Find velocity and Kinetic Energy of a Springy Toboggan

[SelHype]

Two clever kids use a huge spring with 750 N/m to launch their toboggan at the top of a 9.5 m high hill (see the figure). The mass of the kids plus toboggan is 95.0 kg. If the kids manage to compress the spring 2.7 m, what will be their speed at the bottom of the hill? Neglect friction. What fraction of their final kinetic energy was initially stored in the spring?



Relevant equations:
K = .5mv$$^{2}$$
$$U_{spring}$$ = .5kx$$^{2}$$
$$U_{grav}$$ = mgy

My attempt at a solution:
Okay so $$\frac{N}{m}$$ is $$\frac{kg}{s^{2}}$$.

To solve for $$\frac{m}{s}$$ I have the following hint from my professor:

If we measure height from the bottom of the hill, initially the mass has potential energy
from gravity and the spring. At the end there is just kinetic energy. Write down the condition
for the conservation of energy and solve for the final speed.


Okay so the height from the bottom of the hill is 9.5m. I am actually kind of lost on this problem. I don't have my book, I can't find something online that explains this well enough for me to solve this problem, and it is 5am and this homework is due at 8am...even if I don't get it turned in by 8, I still want to understand how to find this. Once I find out how to solve it I can do the other problems!

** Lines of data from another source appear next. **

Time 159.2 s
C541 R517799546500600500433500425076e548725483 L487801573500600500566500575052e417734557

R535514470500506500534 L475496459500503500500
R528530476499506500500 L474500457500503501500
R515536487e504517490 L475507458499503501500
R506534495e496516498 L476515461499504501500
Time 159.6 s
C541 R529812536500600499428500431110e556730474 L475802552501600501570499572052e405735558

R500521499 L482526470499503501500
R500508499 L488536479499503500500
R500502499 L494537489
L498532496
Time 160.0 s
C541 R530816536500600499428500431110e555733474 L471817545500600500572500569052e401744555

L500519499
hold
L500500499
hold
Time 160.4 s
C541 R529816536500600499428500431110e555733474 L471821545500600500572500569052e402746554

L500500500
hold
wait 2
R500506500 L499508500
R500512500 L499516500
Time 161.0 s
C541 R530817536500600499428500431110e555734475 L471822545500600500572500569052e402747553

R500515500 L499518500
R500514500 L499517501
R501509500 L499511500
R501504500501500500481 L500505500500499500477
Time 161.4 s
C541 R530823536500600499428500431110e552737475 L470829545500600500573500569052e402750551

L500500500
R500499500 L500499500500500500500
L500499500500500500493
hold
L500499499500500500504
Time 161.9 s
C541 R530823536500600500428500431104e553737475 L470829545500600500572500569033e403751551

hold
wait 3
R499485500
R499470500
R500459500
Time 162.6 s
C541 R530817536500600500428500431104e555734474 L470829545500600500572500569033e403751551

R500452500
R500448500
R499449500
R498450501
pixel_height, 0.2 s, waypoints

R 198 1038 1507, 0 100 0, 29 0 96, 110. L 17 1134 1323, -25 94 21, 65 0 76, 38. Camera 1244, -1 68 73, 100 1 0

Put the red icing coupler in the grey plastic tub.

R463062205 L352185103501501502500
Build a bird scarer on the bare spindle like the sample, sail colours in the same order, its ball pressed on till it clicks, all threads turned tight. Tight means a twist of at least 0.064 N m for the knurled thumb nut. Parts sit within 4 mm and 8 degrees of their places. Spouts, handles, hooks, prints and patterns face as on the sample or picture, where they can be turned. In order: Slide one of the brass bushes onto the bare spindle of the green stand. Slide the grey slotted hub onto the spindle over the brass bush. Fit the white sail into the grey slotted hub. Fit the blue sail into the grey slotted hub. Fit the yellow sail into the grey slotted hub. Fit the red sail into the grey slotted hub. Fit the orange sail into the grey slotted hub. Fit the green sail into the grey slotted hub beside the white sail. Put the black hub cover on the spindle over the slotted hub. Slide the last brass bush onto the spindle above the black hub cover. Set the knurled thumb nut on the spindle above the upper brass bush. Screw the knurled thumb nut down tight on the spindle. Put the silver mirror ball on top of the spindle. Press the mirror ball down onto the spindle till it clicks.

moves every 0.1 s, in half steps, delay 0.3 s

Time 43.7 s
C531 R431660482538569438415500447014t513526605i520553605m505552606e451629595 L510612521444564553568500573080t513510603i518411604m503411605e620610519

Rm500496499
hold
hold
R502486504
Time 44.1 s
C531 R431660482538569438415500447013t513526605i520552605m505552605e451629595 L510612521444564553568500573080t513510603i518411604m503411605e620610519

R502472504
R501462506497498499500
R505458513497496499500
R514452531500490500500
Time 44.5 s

Hints are my favorites so I can figure it out on my own! Thanks muchly!

SelHype



EDIT:

I tried this:

(9.8)(9.5m) + .5(2.7m)(2.7m)(750 N/m)

5.5 m/s


Clearly I am wrong, though...Any thoughts?

 

[Redbelly98]

I tried this:

(9.8)(9.5m) + .5(2.7m)(2.7m)(750 N/m)

That's a reasonable start. This is the (potential) energy at the top of the hill, with the spring compressed ... except that you left out:

The mass in the "mgy" term.
The units for g = 9.8 ____.

Once you have that number calculated, write an expression for the energy when the toboggan is at the bottom of the hill.